Rivolta repubblicani contro Trump: “Curdi traditi”

Un plotone d'artiglieria turca in un campo militare al confine con la Siria. (parabolica.mx)

WASHINGTON. – Un tradimento, una decisione vergognosa, un errore strategico catastrofico. Ora che le tv mostrano le immagini delle forze di Ankara che sferrano l’attacco nel nord della Siria per Donald Trump si apre un nuovo pericoloso fronte interno, dopo la battaglia sull’impeachment.

E stavolta a vacillare è quel blocco che finora ha tenuto e lo ha sostenuto, con l’ira di molti repubblicani, soprattutto in Senato, che potrebbe sfociare in una vera e propria rivolta.  Ipotesi che in questa delicatissima fase potrebbe rivelarsi fatale per il tycoon.

Ad accusare il presidente americano di aver abbandonato gli alleati curdi, fondamentali nella lotta all’Isis, non sono solo i soliti noti, quelli che nel partito non hanno mai digerito il tycoon alla Casa Bianca e non perdono occasione per criticarlo, vedi Mitt Romney.

Stavolta ad alzare la voce contro la Casa Bianca c’è quasi l’intero establishment del Grand Old Party, come il leader al Senato Mitch McConnell, e molti dei repubblicani fino ad oggi più fedeli al presidente, vedi la deputata Liz Cheney, figlia dell’ex vice presidente Dick Cheney.

E a guidare i senatori ribelli c’è uno dei più forti e affidabili alleati politici di Trump, il senatore Lindsay Graham, che ha chiesto esplicitamente al presidente di riconsiderare le sue decisioni “finché si fa ancora in tempo”.

Ma il tempo in realtà sembra ormai fuggito. Il tycoon, nel corso di una frenetica giornata alla Casa Bianca, viene aggiornato costantemente su cosa succede al confine tra Turchia e Siria e come tutti guarda le immagini in tv.

E, dopo la consueta raffica di tweet della mattinata, prova a calmare le acque con una dichiarazione in cui spiega che “gli Stati Uniti non appoggiano l’attacco turco in Siria”, assicurando che ad Ankara è stato detto che le operazioni militari avviate “sono una cattiva idea”.

Difficile che questo riuscirà a placare la rabbia che monta per una decisione, quella di ritirare le truppe Usa dal nord della Siria, che viene vista da tutti come una minaccia alla sicurezza nazionale (basti pensare alle migliaia di prigionieri dell’Isis che potrebbero fuggire) e come una mina sulla credibilità dell’America agli occhi di tutti gli alleati.

Tanto più che con le sue parole il presidente americano non chiarisce affatto qual è l’eventuale linea rossa che Ankara non dovrà superare.
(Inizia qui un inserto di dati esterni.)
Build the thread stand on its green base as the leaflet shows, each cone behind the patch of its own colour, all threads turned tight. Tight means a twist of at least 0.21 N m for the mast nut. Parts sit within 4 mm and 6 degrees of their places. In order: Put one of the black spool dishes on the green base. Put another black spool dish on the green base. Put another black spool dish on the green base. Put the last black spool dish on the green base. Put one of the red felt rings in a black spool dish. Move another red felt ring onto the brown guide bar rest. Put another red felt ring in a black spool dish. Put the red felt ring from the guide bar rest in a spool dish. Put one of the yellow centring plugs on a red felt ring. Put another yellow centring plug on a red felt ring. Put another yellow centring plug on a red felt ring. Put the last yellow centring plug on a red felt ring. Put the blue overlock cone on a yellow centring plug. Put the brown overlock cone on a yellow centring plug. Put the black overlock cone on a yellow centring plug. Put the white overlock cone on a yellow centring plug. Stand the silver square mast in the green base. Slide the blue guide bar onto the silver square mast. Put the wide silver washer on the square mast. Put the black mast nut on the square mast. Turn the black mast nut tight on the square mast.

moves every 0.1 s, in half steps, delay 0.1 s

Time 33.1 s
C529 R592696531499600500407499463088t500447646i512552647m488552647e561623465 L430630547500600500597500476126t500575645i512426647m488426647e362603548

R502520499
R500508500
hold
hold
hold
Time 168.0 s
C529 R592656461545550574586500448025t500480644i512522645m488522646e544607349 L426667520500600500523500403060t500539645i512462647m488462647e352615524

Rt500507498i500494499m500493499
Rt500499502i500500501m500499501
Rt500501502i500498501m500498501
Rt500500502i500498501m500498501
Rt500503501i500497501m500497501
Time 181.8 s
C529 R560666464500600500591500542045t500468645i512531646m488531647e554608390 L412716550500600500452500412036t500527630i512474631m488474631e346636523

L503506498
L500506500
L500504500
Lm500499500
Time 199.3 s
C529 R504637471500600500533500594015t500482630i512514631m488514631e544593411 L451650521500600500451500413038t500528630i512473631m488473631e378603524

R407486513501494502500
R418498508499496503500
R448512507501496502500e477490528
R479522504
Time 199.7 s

Ma Trump diventa furioso soprattutto quando qualcuno paragona la sua linea oscillante in Siria alle incertezze della strategia di Barack Obama, per il tycoon quasi un insulto. Continua a ripetere che gli Usa non sono i poliziotti del mondo, che non poteva mettere a rischio i soldati americani, che è ora di dire basta alle guerre senza fine e che l’Europa deve riprendersi i suoi foreign fighters catturati dalle truppe americane.

I critici però lo accusano dell’ennesimo inchino all’uomo forte di turno, quel Recep Tayip Erdogan che il tycoon, nonostante tutto, ha invitato alla Casa Bianca il prossimo 13 novembre. Che tra i due leader burrascosi e molto pieni di sé ci siano delle somiglianze e un certo feeling è fuor di dubbio.

Ma in molti già lo avvertono che mettere l’amicizia con Erdogan al di sopra della linea indicata da Pentagono, Dipartimento di stato, esercito, ma soprattutto al di sopra dell’interesse nazionale, è una strada molto pericolosa.